Ayo what’s starfield and why is it suddenly everywhere?
Big corporate’s latest data miner/spyware diguised as a game.
While I wouldn’t put it past Microsoft: do you have proof of this?
Shit, I would like a hint at least! As far as I know this is just random tinfoil hattery. At least the earth LOOKS flat from most angles accessable by humans
No but I think it’s naive to think otherwise. I’m not saying they’re stealing your banking info but I absolutely believe they’re collecting data on the actions you take ingame.
Apparently with all that QA they still missed massive picture quality problems
Hey, I work in QA (not in the video game field though.) However, I can tell you there is a difference between “QA missed” and “deadlines required prioritizing other fixes.”
One implies that the employees are bad at their job. Which is almost certainly not the case. I haven’t played Starfield (or even clicked through to your link lol) but presumably this is something blatantly obvious.

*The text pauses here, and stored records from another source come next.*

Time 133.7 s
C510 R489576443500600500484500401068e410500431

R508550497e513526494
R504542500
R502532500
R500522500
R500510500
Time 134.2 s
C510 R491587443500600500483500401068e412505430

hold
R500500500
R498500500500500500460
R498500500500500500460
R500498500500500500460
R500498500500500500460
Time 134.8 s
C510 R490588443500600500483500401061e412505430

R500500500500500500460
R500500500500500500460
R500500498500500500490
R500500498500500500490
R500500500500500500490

And I’m sure the QA team was frustrated letting a glaring known issue through.
QA finds issues but it’s up to development teams to fix them, and strict deadlines will always hamper delivering a flawless product. But deadlines are driven by management and until the industry changes (i.e. don’t preorder games) we’re going to keep seeing these problems.
But as a QA professional, please don’t blame us ✌️
This. You don’t know what’s sitting on a jira somewhere with “won’t fix” tagged to it. As an ex-QA who’s now a dev, we want to fix everything and we get told what we will and will not be fixing. When you see bugs in the final product that are relatively easy to reproduce, the story there is almost certainly that we found it and then the money told us not to bother with it because they think you’ll buy the product anyway.

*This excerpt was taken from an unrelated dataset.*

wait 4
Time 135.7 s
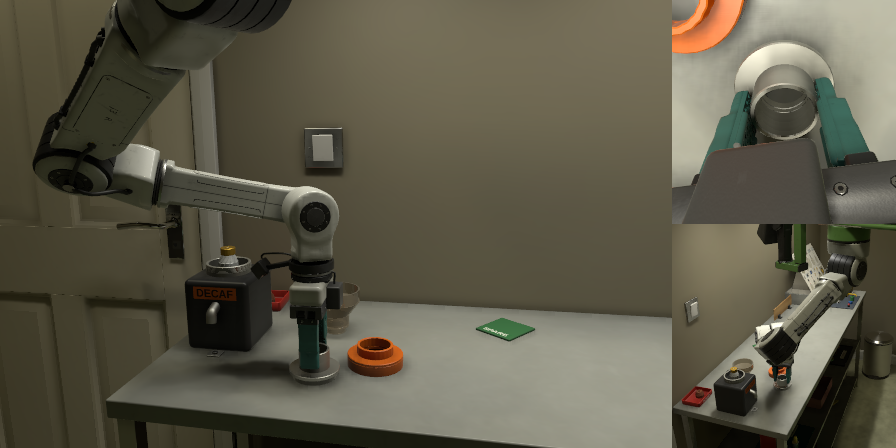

It’s blatantly obvious and makes the game look like shit. This should not a low-prio bug, this should be a showstopper.
If you’ve got 8 minutes to spare, this video explains why it’s not that easy: Why Do We Ship Buggy Games? - A Look Behind the Scenes - Extra Credits
Yeah I don’t buy it. This is not a new engine they just developed, or some obscure complicated feature. This is one of the core functionalities of the game engine: render the game world onto the screen. And it’s an engine they developed in-house. They have been working on this game for years and years, and all that time no one noticed that output of the rendering engine is incorrect and everything looks washed out?

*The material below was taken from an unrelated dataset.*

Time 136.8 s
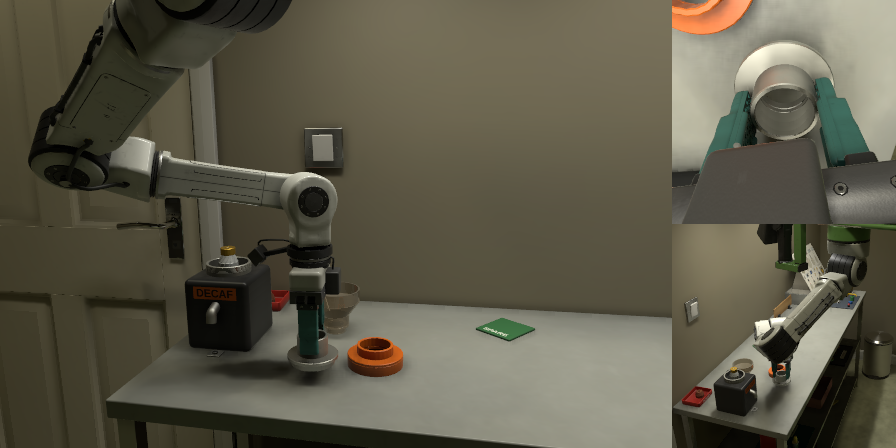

In the current state, the game should not have been released at all. If this is something that was fundamentally unfixable they should have pulled the plug and cancelled the game.
Is it possible you only watched the first half? From 3:30 onwards the video digs into why it’s hard to push a release date.
Yes I did. I’m not saying they should have pushed the release date but cancelled the release entirely. As in: never release it and refund everyone who preordered it.
tl;dw
HDR is broken (or all colour grading)SDR is broken as well.